Amanecían los Almuerzos de Mirtha Legrand, primero como Almorzando con las Estrellas (3 de junio de 1968), en Canal 9. Y los teleteatros eran furor, con guiones de notables: Nené Cascallar, Abel Santa Cruz y Alberto Migré, hacedores de grandes éxitos. También asomaba Matrimonios y Algo más (1967), de Hugo Moser, el creador de La Familia Falcon, divertidos cuadros costumbristas que rozaban con picardía la erótica cotidiana. Los más jóvenes, de entre 10 y 20 años, arrastraron de a poco a los mayores a sintonizar los sábados a la noche El Club del Clan, cancionero de hits simplones pero pegadizos. Se los llamó “la nueva ola” y el ciclo fue emitido por primera vez el 10 de noviembre de 1962. Fue un fenómeno que disparó el rating por las nubes. Sus protagonistas, Palito Ortega, Chico Novarro, Raúl Lavié, Violeta Rivas, Johnny Tedesco y otros, supieron hechizar a una generación que los haría ídolos de multitudes y trampolín de sus carreras individuales.

Astor Piazzolla y María Elena Walsh cambiarían con su arte transgresor los paradigmas de la música, el canto y la poesía. Sin desterrarlo, Astor inventaría “otro tango”, distante del estereotipo del farol y el compadrito con añoranzas del arrabal. Haría sonar a puro bandoneón otro tango, más dinámico y futurista. En el arranque de los 60, la Walsh fue pionera en tomarse a los chicos en serio y editaba las primeras fantasías para la gente menuda, con Tutú Marambá. A esos asombros infantiles les iría sumando reflexiones para los adultos. Una juglar mayúscula reeducaba así a dos y más generaciones, sin dejar de invitar al piberío a ejercer el pensamiento, la creatividad, al juego de ayer y de siempre. En 1963, en el musical Doña Disparate y Bambuco crearía una estrella con destino de mito: Manuelita, la tortuga del amor desdichado.

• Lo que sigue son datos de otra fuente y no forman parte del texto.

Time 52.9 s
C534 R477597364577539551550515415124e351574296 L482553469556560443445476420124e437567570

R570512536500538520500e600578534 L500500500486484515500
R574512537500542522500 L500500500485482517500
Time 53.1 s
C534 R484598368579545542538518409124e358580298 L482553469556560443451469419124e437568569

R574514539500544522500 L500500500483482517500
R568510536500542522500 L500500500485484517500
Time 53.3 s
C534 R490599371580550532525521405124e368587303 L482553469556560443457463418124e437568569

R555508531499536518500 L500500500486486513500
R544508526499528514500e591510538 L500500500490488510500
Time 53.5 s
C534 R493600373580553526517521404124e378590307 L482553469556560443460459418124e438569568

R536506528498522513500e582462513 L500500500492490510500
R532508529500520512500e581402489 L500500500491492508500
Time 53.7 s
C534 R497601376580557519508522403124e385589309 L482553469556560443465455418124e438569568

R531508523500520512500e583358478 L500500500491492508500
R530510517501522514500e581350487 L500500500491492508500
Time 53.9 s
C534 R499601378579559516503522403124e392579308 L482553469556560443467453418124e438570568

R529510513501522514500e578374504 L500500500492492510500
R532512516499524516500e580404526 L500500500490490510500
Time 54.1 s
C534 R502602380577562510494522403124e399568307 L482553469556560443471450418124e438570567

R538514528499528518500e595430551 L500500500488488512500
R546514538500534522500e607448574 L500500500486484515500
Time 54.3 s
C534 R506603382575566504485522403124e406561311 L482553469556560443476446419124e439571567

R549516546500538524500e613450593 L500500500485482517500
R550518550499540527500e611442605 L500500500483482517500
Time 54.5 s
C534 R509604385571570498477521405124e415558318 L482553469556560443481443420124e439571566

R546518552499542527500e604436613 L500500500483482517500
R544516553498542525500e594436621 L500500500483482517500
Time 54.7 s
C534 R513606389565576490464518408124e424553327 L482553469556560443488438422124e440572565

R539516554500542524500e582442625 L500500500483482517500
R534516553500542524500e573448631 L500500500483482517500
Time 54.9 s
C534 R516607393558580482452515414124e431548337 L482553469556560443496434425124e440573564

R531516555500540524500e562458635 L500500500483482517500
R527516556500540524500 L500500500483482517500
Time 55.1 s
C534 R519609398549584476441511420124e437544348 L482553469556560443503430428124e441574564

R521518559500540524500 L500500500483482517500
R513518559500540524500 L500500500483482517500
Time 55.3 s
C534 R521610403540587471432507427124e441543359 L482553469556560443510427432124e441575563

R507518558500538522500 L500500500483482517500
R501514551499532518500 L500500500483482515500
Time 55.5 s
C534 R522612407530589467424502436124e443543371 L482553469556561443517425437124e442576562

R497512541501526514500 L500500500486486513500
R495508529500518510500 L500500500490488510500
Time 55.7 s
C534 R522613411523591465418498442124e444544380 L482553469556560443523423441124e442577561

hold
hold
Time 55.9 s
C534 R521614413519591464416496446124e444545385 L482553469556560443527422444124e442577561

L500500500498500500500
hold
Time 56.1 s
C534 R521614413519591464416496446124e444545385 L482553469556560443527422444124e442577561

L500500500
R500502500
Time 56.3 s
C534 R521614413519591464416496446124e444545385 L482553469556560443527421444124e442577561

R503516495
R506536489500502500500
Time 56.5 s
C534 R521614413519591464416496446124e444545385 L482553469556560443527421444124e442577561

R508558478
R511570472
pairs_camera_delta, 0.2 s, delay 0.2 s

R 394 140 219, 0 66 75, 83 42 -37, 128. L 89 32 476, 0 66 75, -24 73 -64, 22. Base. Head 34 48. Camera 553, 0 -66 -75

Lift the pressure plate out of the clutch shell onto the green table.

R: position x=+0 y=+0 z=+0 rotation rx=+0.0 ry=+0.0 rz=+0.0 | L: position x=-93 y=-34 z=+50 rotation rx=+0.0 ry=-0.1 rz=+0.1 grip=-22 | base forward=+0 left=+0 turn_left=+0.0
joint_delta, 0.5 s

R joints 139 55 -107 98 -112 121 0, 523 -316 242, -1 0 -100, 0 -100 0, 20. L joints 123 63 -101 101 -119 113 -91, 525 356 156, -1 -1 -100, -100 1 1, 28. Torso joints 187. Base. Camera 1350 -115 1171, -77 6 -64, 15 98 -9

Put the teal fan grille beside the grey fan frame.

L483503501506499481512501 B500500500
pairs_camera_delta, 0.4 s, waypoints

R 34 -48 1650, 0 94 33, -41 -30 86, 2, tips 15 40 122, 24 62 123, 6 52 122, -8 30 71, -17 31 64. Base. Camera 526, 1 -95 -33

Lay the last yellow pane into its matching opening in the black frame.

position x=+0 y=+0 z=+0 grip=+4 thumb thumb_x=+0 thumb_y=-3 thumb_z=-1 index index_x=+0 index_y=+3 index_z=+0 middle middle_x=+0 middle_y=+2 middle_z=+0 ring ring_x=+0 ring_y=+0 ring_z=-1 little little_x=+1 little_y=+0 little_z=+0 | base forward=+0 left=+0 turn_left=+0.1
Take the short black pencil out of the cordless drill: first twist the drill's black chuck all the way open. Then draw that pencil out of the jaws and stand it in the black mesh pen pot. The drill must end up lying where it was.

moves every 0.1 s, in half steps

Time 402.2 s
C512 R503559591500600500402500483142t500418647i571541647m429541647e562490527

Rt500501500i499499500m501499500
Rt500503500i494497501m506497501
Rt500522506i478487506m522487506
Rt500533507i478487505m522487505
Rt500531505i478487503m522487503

Quino y Mafalda, su genial creació que apareció por primera vez en el semanario Primera Plana el 29 de septiembre de 1964. Foto: AFP

Aquellos años tuvieron, además, una singular heroína de tinta y papel. Una nena irreverente, con reflexiones propias de una adulta en rebeldía con el mundo que le tocó vivir, aparecería con su energía objetora en la vida de los argentinos de la mano de Quino, su padre creador, un talento vernáculo que traspasó fronteras y llevó a Mafalda, su criatura más estelar, de paseo por el mundo. El personaje, con berrinches por su asco a la sopa, y sus obsesiones ante el “peligro amarillo” (por la emergente China de Mao), aparecería por primera vez en el semanario Primera Plana el 29 de septiembre de 1964.

Los explosivos, creativos, insurgentes, luminosos 60, fueron también en Argentina una década como la que cuesta encontrar otra. Se la podría asociar a un poema de la neoyorquina Louise Glück, Nobel de Literatura 2020, cuando nos dice aquello de “miramos el mundo una vez, en la infancia. El resto son recuerdos.” Si lo sabrán quienes atravesaron la niñez y la adolescencia en aquellos lejanos días de glorias y desencantos irrepetibles.